One day, I turned up at the mother and baby group I went to. As usual, I was late. My daughter’s hair had porridge in it, I had baby sick on my shoulder and I’d managed to run the buggy wheels through some dog poo. But I had made it – I was out of the house! I gratefully took the mug of tea I’d been given and sat down to get some sanity time with the other mums. When the conversation turned to how we were keeping our brains active, I mentioned my coaching course, and one of the mums turned to me incredulously and said, “You? A coach?!? I can’t think of anyone less likely to be a coach than you!” She looked pointedly at my scruffy state and laughed, derisively.
I left the group early and burst into tears when I was out of the door. She was right. What on earth was I thinking? I couldn’t get my own life straight, let alone helping others with theirs. I didn’t return to the group, and I didn’t return to my coaching studies for almost a year.
Then, two things happened. The first was a conversation with the ever-wise Aboodi Shabi, who laughed when I told him I wasn’t ‘coachlike’ enough and that’s why I had stopped training. “Ugh. Who’d ever want to be coached by a ‘coachlike’ coach?” he asked, “How awful! Who would you rather be coached by: someone who had everything together and was perfect in every way, or someone who was real, and on their own upward journey?” Music to my soul. Shortly afterwards, serendipity led me to a phrase I read in passing on a website (and annoyingly could never find again): ‘positive, not perfect’. This resonated with me and has been my motto ever since.
Because that woman in that group years ago wasn’t right, morally or factually, to say that to me. The fact that I was at that group, seeking support in an unfamiliar and tricky phase in my life, showed that I was positive, not perfect. You can take advice from baby gurus, but the best support you can get is from someone else just ahead of you on the journey – someone who may have a dirty nappy festering away at the bottom of her changing bag but is still smiling.
They say ‘what doesn’t kill you makes you stronger’, and I believe that’s http://www.mindanews.com/buy-levaquin/ true. I also believe that it shapes you into the person you are becoming. The crappy bits in my life like being bullied, bereavements and betrayals have been tough but have strengthened my resources and made me who I am today. I’m far from perfect (although the baby sick has gone now) but I’m pretty darn positive and getting more so with each setback.
This post wasn’t meant to be a me-fest. I want to invite you to celebrate your own failures, setbacks or personal dark places.
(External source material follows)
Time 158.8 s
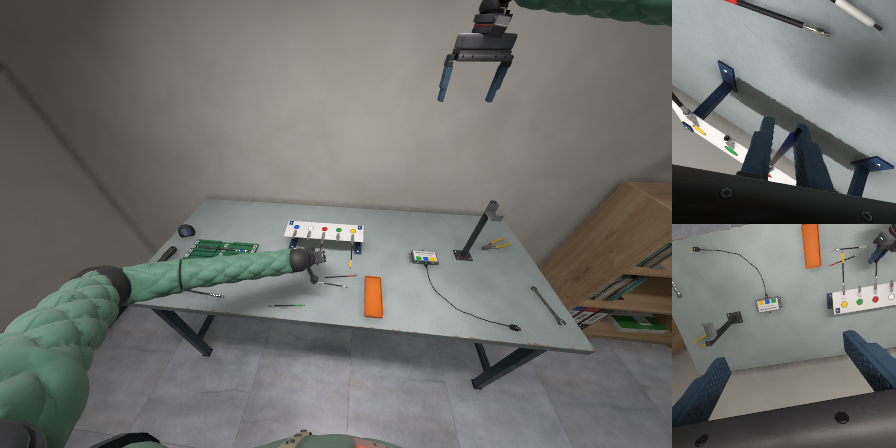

Not in the midst of them, of course – that would be cloyingly ‘coachlike’! But I believe the world would be a better place if people felt that they could be open about events that have moulded them or setbacks they have overcome; if they could be the voice over the next hill shouting ‘it’s ok – the way is clear!’
Two of the women I worked with last year happened to be widowed. Though they didn’t know each other, they both struggled when they came to write their ‘About Me’ page for their websites, because being widowed wasn’t normally something that was talked about openly but it had given them both a new path which had ended up with their own – very different – businesses. Neither of them wanted to be maudlin, but they both felt it was something that had changed them fundamentally and given them a gift, even as it took away the ones they loved. Through our work together, they both created beautiful ‘About Me’ pages which honoured their being shaped and ultimately inspired by events outside their control. You can read Sarah’s here and Kate’s here.
At the time of writing this post, there is a campaign in the UK to ‘find Mike’, a man who had talked another man, Jonny Benjamin, down from a bridge he had been about to throw himself from. ‘Mike’, it turns out, told the man that he had suffered similar issues to Jonny’s and reassured him that there was a way forward and it was safe to keep on living. In turn, Jonny has gone on living and now helps others affected by mental health issues. Shitty stuff happens. But look at the good that being open about it can do.
How can you use your own experience of dark places to help shed light in others’?
How have the tough events in your life had a positive impact on who you are?
Do leave a comment – I’d love to hear your stories.
And if you’d like help with writing an ‘about me’ page which reflects your journey, get in touch.